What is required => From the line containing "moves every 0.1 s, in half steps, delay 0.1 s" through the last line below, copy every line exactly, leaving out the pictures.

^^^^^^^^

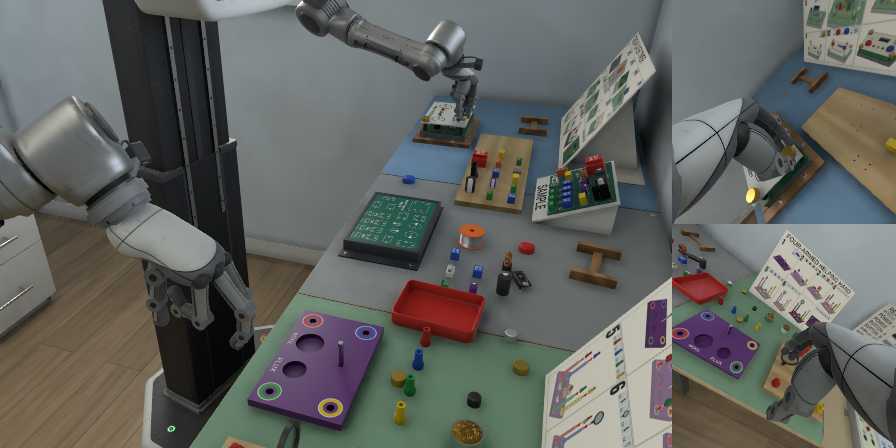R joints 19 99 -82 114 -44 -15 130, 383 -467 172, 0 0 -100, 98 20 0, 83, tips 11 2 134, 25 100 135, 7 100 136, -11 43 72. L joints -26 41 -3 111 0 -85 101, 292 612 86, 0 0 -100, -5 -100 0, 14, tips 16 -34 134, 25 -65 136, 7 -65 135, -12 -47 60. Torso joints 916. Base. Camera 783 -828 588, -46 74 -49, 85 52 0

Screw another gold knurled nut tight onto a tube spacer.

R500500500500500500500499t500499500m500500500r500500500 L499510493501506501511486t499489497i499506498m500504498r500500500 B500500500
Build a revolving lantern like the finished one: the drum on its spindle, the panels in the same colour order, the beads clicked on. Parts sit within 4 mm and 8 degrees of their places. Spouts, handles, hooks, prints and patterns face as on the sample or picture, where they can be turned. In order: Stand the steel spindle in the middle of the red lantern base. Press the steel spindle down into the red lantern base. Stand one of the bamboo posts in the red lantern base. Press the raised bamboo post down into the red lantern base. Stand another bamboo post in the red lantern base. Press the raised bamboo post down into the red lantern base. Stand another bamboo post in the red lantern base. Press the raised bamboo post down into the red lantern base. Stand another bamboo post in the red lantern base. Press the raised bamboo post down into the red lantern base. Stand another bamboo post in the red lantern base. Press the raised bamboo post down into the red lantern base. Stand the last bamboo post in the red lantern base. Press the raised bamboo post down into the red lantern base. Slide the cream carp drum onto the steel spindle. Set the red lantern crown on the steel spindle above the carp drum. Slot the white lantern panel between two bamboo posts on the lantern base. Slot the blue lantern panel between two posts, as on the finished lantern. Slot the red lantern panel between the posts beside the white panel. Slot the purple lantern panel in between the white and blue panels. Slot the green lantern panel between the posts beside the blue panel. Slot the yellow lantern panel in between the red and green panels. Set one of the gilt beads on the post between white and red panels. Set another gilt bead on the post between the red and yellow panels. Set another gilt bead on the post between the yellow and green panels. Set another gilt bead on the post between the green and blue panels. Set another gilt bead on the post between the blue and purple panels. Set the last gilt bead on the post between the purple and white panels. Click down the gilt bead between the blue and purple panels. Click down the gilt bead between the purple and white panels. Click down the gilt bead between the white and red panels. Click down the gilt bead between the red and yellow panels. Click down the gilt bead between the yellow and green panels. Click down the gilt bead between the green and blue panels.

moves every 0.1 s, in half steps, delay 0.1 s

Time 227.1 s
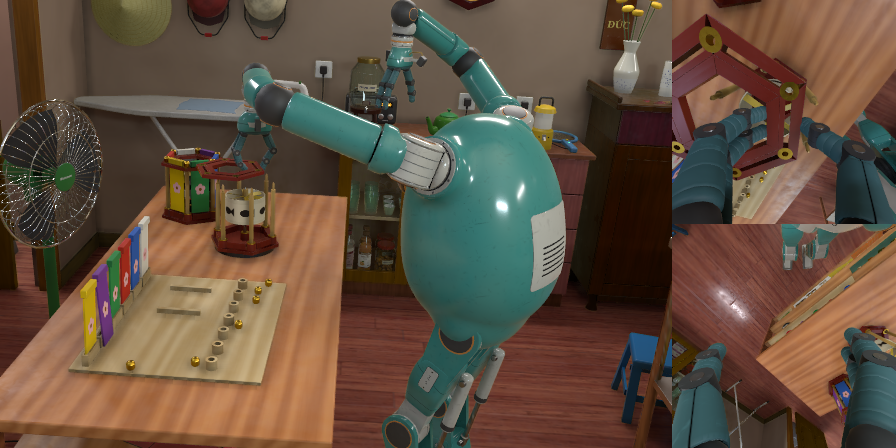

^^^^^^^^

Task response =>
moves every 0.1 s, in half steps, delay 0.1 s

Time 227.1 s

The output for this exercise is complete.